Here is another tale of sex, drugs, and rock ‘n’ roll, told in the terms of the 12-steps admission of guilt and the music by a founding member of boomer-favorites the Byrds and Crosby, Stills & Nash (sometimes known as CSNY, with Neil Young). But septuagenarian singer/songwriter/guitarist David Crosby, who destroyed his liver and almost his heart and takes daily medications to control his diabetes and hepatitis, is not looking for forgiveness or to mend broken bridges.
Producer Cameron Crowe first interviewed him more than four decades ago as a teenager, like the 16-year-old Rolling Stone writer he fictionalized in his Oscar-winning Almost Famous (2000), and he has continued to do so over the years. He keeps asking as the off-screen interrogator: “How are you still alive?” Crosby, whose trademark song with CSNY was “Almost Cut My Hair,” shakes his now white long locks in disbelief and sorrowfully cites many of his well-known friends in fame who succumbed to their addictions.
Crosby has already produced two memoirs, Long Time Gone: The Autobiography of David Crosby (1988) and Since Then: How I Survived Everything and Lived to Tell About It (2006), so his willingness to now bare all his faults on film may be to help his solo career, as debut director A.J. Eaton follows his 2017 cross-country tour that the musician’s health won’t quite let him complete. (Crowe found the time to participate while he develops the stage musical adaptation of Almost Famous.) The biographical elements, backstage romance with internecine gossip, and musical history tidbits are supplemented by intimate and concert archival footage, along with iconic album cover photographs by jovial Henry Diltz, smoothly edited by Elisa Bonora (Glen Campbell: I’ll Be Me) and Veronica Pinkham (the upcoming Linda Ronstadt: The Sound Of My Voice).
Crosby’s musical memories are of the most value, starting with his recollection of seeing John Coltrane give the most intense performance he’s ever seen, both in a small club and on into its bathroom. A drive along Sunset Boulevard reminds him of early gigs and other rockers with whom he shared time and weed. (His repeated disdain for the Doors’ Jim Morrison is supposedly humorous.) Most revealing is a ride through Laurel Canyon of the Hollywood Hills (as musically surveyed in Andrew Slater’s current documentary Echo in the Canyon), and he quotes the song “Woodstock” about what brought them there: “I have come to lose the smog.”
Crosby has the car stop at a grocery store where he name-drops the musicians he would bump into there. He becomes more enthusiastic when he locates the namesake of the song “Our House,” where his life and notable musical harmonies intertwined with Graham Nash, Stephen Stills, Neil Young, and Joni Mitchell. His discussion of Mitchell turns from her talent that he briefly promoted to his personal failures, marked by a break-up song she venomously directed at him. Devoted fans may enjoy confirmation of the complicated relationship referenced in other CSN and Mitchell songs.
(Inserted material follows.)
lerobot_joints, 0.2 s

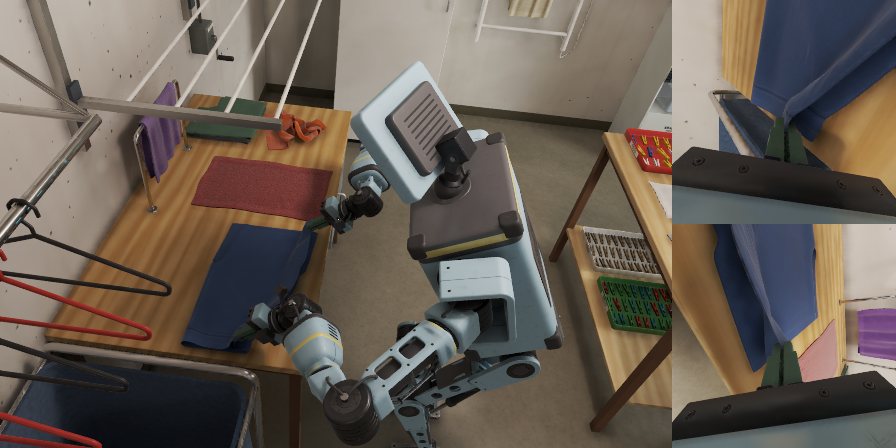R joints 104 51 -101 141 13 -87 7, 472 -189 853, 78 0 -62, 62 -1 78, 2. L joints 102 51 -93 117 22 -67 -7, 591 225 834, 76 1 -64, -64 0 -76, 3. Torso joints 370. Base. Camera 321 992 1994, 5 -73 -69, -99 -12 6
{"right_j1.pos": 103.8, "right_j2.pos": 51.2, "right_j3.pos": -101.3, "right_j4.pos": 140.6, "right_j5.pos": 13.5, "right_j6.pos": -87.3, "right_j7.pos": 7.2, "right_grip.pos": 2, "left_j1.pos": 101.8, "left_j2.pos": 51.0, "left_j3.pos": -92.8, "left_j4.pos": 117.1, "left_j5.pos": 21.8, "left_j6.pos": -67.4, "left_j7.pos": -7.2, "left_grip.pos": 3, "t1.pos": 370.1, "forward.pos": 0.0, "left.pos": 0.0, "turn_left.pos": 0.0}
The big successes of his bands, including CSNY’s performance at Woodstock (a PBS documentary on the festival is upcoming in August), speed by along with concert footage and a few interview clips with his bandmates. He remains passionate about the Kent State University shootings of four students by the National Guard on May 4, 1970 (one was the son of my family’s friend), while he tours an exhibit at the school’s library featuring blown-up photographs from that day. The event was marked by CSNY’s quickly recorded protest song “Ohio.”
There is a great deal of personal unburdening, from stories of his love of sailing (that surfaced in the song “Wooden Ships”) to how awful he behaved when he gave in to the heroin and cocaine addiction that permanently ruined his health, career, and connections to most other people. His supportive, usually private, wife Jan allows herself to be included briefly in the film, though details of when their life together started and of Crosby’s children are just vague—there’s no mentioning that he has been recording with a son. (I didn’t find his recent songs in the movie particularly memorable.) The documentary stays away from most tabloid topics, except for his times in and out of jail, where he finally and gratefully got clean (and even short-haired), though he admits he is still difficult.
However gut-opening Crosby may be, most of the details here may be of little interest, or too much like other musician bio-docs, to anyone much younger than Crosby and Crowe, unless they have developed an interest in the 1960s–’70s and its popular music.